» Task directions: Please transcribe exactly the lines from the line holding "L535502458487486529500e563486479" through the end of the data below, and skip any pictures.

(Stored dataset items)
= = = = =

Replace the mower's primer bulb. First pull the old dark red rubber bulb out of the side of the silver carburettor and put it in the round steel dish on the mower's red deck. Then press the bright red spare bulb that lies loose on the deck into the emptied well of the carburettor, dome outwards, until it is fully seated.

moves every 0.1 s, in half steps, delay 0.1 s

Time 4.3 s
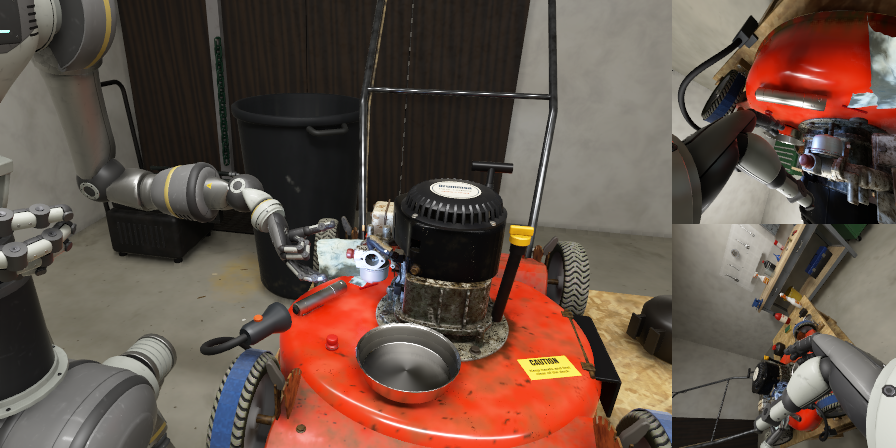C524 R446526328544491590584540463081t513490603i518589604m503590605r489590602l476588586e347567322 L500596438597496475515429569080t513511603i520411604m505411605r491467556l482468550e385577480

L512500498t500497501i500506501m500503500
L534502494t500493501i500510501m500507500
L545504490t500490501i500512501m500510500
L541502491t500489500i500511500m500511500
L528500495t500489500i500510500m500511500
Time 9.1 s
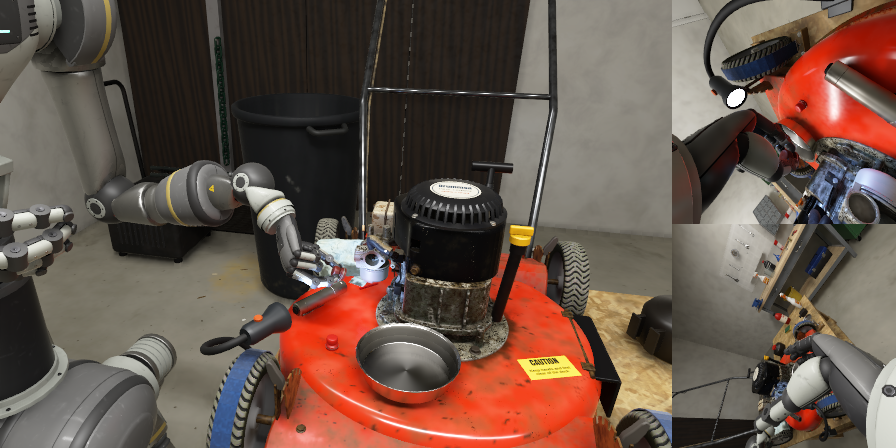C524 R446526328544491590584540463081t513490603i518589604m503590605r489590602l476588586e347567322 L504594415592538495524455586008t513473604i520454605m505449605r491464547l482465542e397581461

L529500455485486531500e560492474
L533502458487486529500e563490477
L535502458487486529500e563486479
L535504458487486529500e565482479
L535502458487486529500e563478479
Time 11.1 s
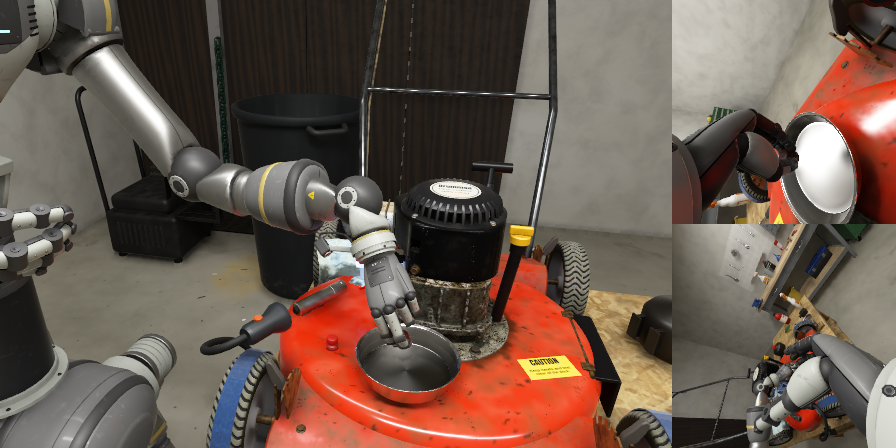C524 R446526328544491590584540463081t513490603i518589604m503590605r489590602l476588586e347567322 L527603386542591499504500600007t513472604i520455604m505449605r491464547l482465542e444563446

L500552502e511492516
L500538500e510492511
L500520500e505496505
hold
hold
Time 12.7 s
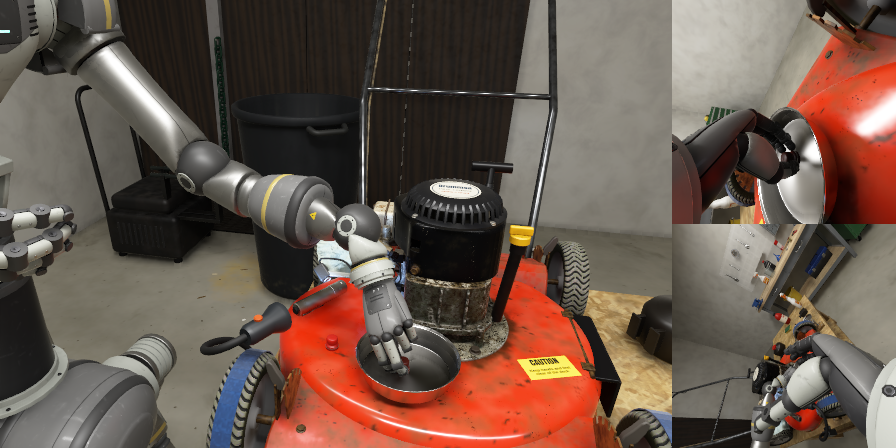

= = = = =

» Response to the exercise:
L535502458487486529500e563486479
L535504458487486529500e565482479
L535502458487486529500e563478479
Time 11.1 s
C524 R446526328544491590584540463081t513490603i518589604m503590605r489590602l476588586e347567322 L527603386542591499504500600007t513472604i520455604m505449605r491464547l482465542e444563446

L500552502e511492516
L500538500e510492511
L500520500e505496505
hold
hold
Time 12.7 s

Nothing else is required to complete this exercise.